Comparative Example 4
In the same manner as in Example 11, except that nylon 66 composed of hexamethylenediamine (aliphatic diamine) and adipic acid (aliphatic dicarboxylic acid) was used as the polyamide, UBE nylon 66 was used. A non-woven fabric was created. A battery separator was prepared from the nonwoven fabric, the separator was evaluated, and the results are shown in Table 5. As is apparent from the results in Table 5, although the alkali resistance and the electrolyte solution retention were excellent, the oxidation degradation resistance was low.

Comparative Example 5
A composite fiber was obtained in the same manner as in Example 1 except that a polyamide (metabolized by Mitsubishi Gas Chemical Co., Inc .: MX nylon 6007) composed of metaxylylenediamine (aromatic diamine) and adipic acid (aliphatic dicarboxylic acid) was used as the polyamide.・ Nonwoven fabric was created. A battery separator was prepared using this nonwoven fabric, and the separator was evaluated. The results are shown in Table 5. Polyamide is composed of aliphatic dicarboxylic acid, so the amide bond is structurally weak and the crystallinity is low, but in the oxidation resistance deterioration test, the polyamide is significantly oxidized and deteriorated in the test solution. Only a few pieces remained.

Comparative Example 6
A composite fiber was obtained in the same manner as in Example 11 except that a polyamide (metabolized by Mitsubishi Gas Chemical Co., Inc .: MX nylon 6007) composed of metaxylylenediamine (aromatic diamine) and adipic acid (aliphatic dicarboxylic acid) was used as the polyamide.・ Nonwoven fabric was created. A battery separator was prepared using this nonwoven fabric, and the separator was evaluated. The results are shown in Table 5. Polyamide is composed of aliphatic dicarboxylic acid, so the amide bond is structurally weak and the crystallinity is low, but in the oxidation resistance deterioration test, the polyamide is significantly oxidized and deteriorated in the test solution. Only a few pieces remained.

Comparative Example 7
Polypropylene (Ube Industries, Ltd .: UBE Polypro) was spun at a spinning head temperature of 200 ° C. and stretched 4 times at a water bath temperature of 80 ° C. to obtain 250 denier / 100 filament fibers. Using this fiber, a nonwoven fabric was obtained in the same manner as in Example 8 to prepare a battery separator. This separator was evaluated and the results are shown in Table 5. As is clear from the results in Table 5, the electrolytic solution retention was very low, although the alkali resistance and oxidation deterioration resistance were excellent.

Comparative Example 8
Nylon 6 (manufactured by Ube Industries Ltd .: UBE nylon 6) was spun at a spinning head temperature of 250 ° C. and stretched 4 times at a water bath temperature of 85 ° C. to obtain a fiber of 200 denier / 100 filament. Using this fiber, a nonwoven fabric was obtained in the same manner as in Example 8 to prepare a battery separator.

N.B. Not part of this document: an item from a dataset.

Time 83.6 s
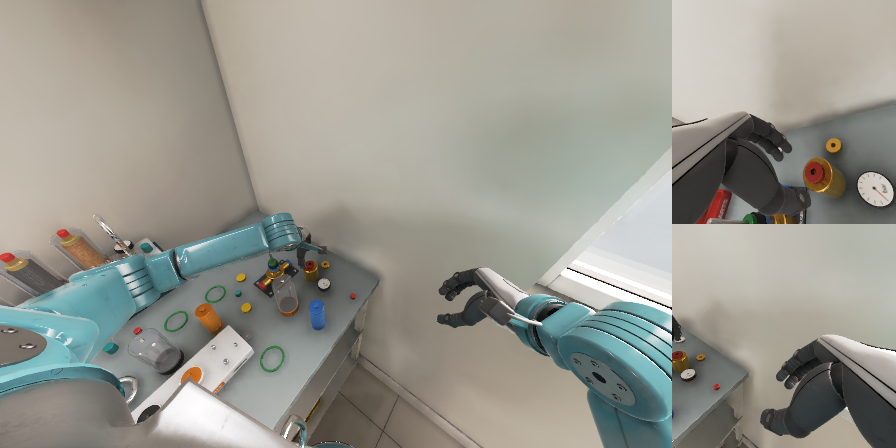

This separator was evaluated and the results are shown in Table 5. As is apparent from the results in Table 5, although the alkali resistance and electrolyte solution retention were excellent, the oxidation degradation resistance was very low.

Claims (4)

  Dicarboxylic acid component in which 60 mol% or more of dicarboxylic acid component is aromatic dicarboxylic acid, and 60 mol% or more of diamine component is 1,9-nonanediamine or 1,9-nonanediamine and 2-methyl-1,8-octanediamine A composite fiber comprising a polyamide comprising a diamine component which is a combination of the above and a thermoplastic polymer incompatible with the polyamide.   2. The composite fiber according to claim 1, wherein the thermoplastic polymer is a heat-fusible component.   A non-woven fabric for a battery separator using at least 50% by weight of the conjugate fiber according to claim 2. Dicarboxylic acid component in which 60 mol% or more of dicarboxylic acid component is aromatic dicarboxylic acid, and 60 mol% or more of diamine component is 1,9-nonanediamine or 1,9-nonanediamine and 2-methyl-1,8-octanediamine A non-woven fabric for a battery separator using at least 50% by weight of a fibrillated fiber comprising a polyamide composed of a diamine component and a polyamide polymer incompatible with the polyamide.